Clearly, the leaders know their people. The politicians know their flock. With control over the media, and consequently public opinion, today's political leaders do whatever they want and get away with them for they could make the public fight for them by working on what they think. Today, there is a gulf of space between those who get into political positions and the masses. Power and wealth have become the true end of politics. Just as Ibsen pointed out, the majority are made to support the ideas of the few that benefit fewer. Consequently,
the strongest man in the world is he who stands most alone.
For such a man is usually right. In this light, one is looking at such whistle-blowers as Edward Snowden, Chelsea E. Manning (formerly Bradley Manning), Julian Assange, Daniel Ellsberg and others who, exposing the government to the people, became enemies of the people. Telling the people: 'your government is spying on you. Your government can kill whoever it wants', the people replied 'and so what! You're traitor. You should be killed.' These are the bare facts of life today. The truth cuts and it cuts deepest.

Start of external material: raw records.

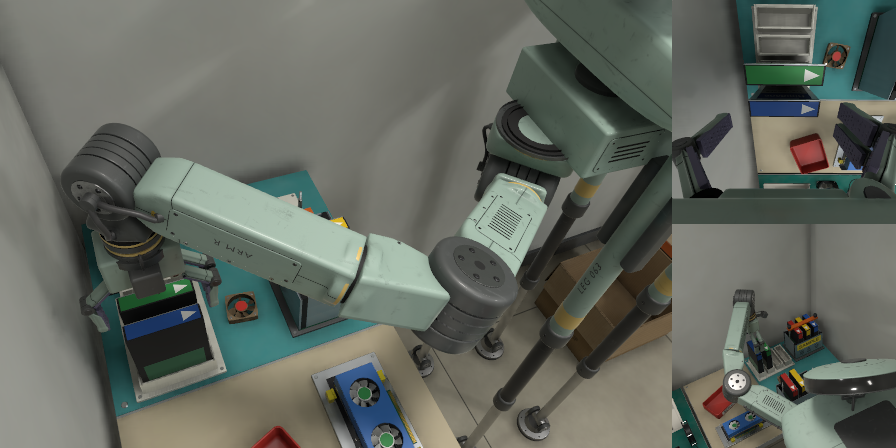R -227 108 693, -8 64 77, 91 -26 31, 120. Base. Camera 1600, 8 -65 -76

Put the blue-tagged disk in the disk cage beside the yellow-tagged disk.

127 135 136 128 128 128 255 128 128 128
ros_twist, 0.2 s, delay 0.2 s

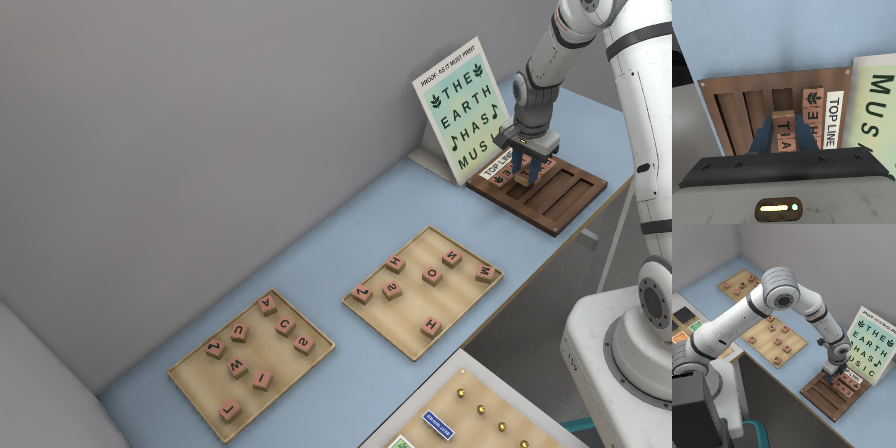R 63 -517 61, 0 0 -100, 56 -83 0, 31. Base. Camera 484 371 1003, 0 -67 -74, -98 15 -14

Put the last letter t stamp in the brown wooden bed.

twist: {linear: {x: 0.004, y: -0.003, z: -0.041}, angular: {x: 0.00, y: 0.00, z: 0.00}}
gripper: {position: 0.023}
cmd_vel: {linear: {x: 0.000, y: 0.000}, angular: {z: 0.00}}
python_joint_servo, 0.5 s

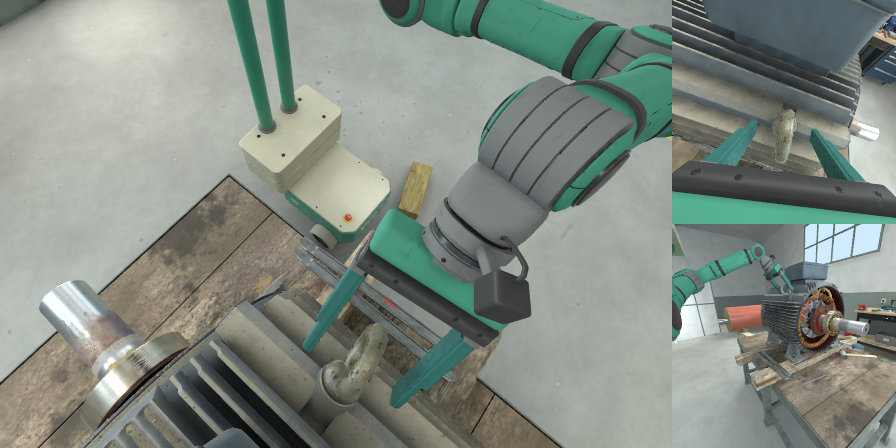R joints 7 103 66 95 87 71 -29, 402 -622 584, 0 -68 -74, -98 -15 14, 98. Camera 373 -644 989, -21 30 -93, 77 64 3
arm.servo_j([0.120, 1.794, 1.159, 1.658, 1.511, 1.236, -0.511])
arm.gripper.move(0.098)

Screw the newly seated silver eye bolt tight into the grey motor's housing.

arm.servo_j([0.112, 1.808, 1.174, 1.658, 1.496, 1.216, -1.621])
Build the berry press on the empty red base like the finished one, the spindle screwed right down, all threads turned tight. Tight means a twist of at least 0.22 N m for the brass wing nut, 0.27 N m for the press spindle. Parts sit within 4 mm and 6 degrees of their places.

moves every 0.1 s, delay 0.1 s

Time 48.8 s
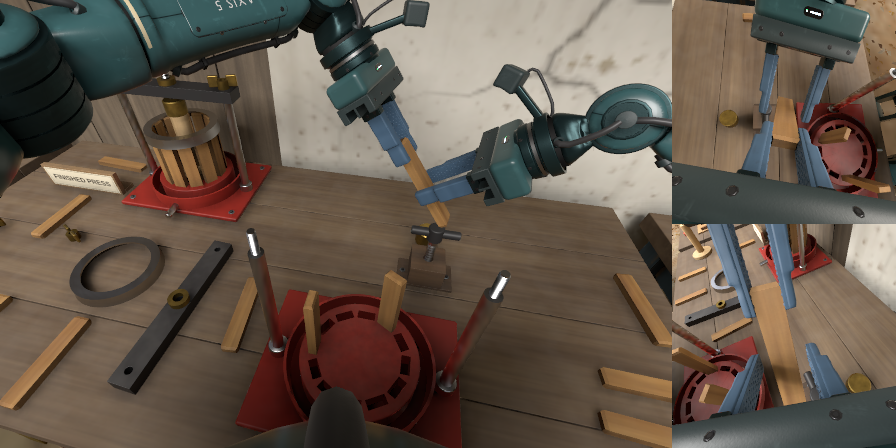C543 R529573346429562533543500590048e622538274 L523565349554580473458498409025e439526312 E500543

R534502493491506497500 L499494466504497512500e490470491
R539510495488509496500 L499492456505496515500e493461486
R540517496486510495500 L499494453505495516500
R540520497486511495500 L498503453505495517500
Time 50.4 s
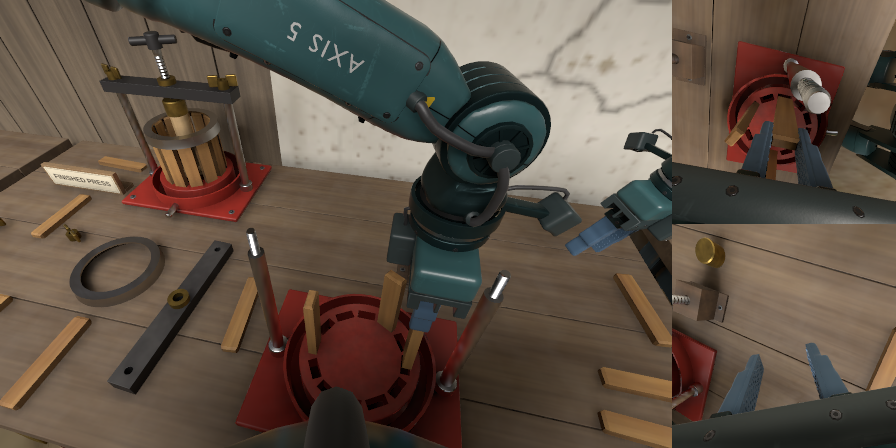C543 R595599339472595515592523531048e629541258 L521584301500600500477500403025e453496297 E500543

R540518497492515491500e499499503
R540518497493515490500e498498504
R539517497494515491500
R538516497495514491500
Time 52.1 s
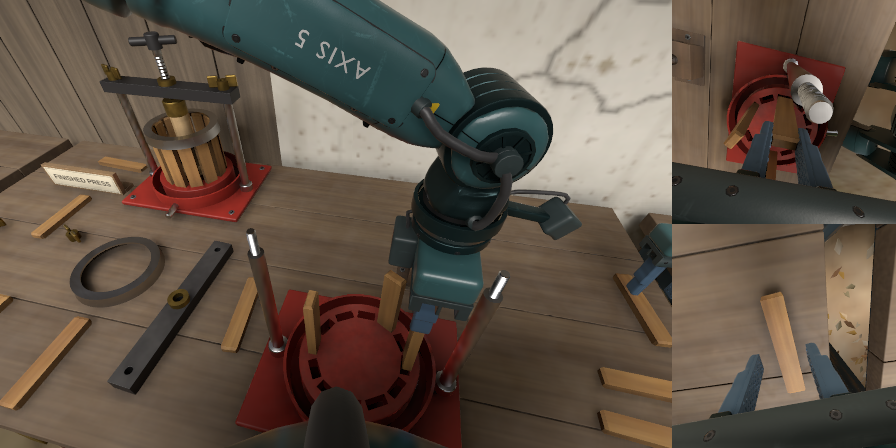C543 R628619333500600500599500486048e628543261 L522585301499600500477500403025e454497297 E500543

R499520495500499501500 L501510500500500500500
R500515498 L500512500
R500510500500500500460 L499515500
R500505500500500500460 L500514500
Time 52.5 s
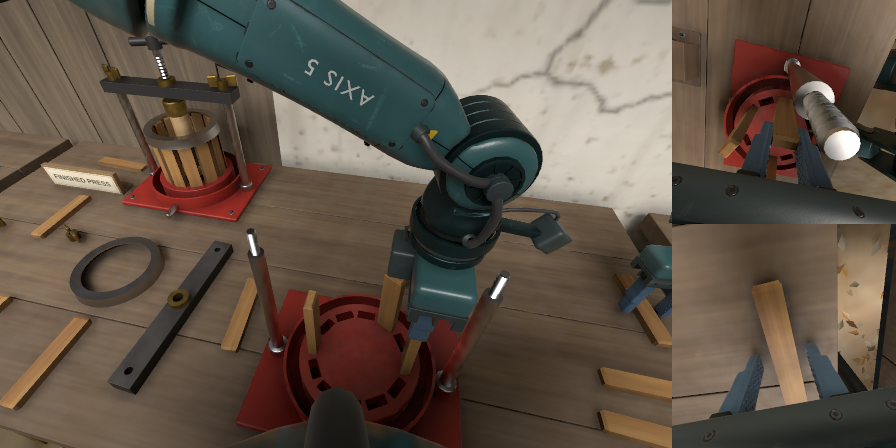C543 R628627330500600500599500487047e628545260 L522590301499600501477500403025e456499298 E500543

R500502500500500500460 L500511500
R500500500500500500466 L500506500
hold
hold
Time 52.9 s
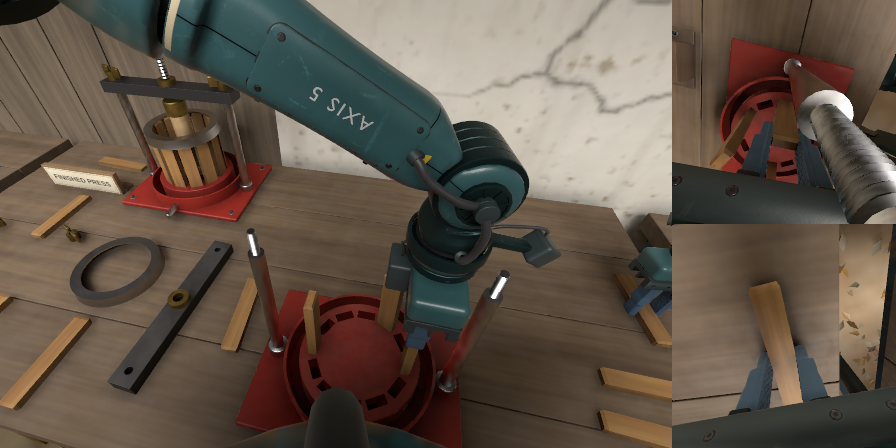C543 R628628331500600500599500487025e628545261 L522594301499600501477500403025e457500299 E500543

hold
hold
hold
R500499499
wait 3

This play, together with George Orwell's Nineteen Eighty-Four, should be our bedtime stories; they should be on our study tables; their pages should be pasted onto walls, at every turn; they should be taught in schools (in your dreams!); they should be discussed on radio (who owns them?), for these two books, alone, expose, comprehensively, the nature, structure, characteristics, and working of societies, nations and the political machinery of governments. These are books that should be in everybody's handbag. They do not give you fish; they teach you how to fish. They are eye-openers, and if there is anyone out there, who had not read either of the two, you are gravely missing something, and at your own peril.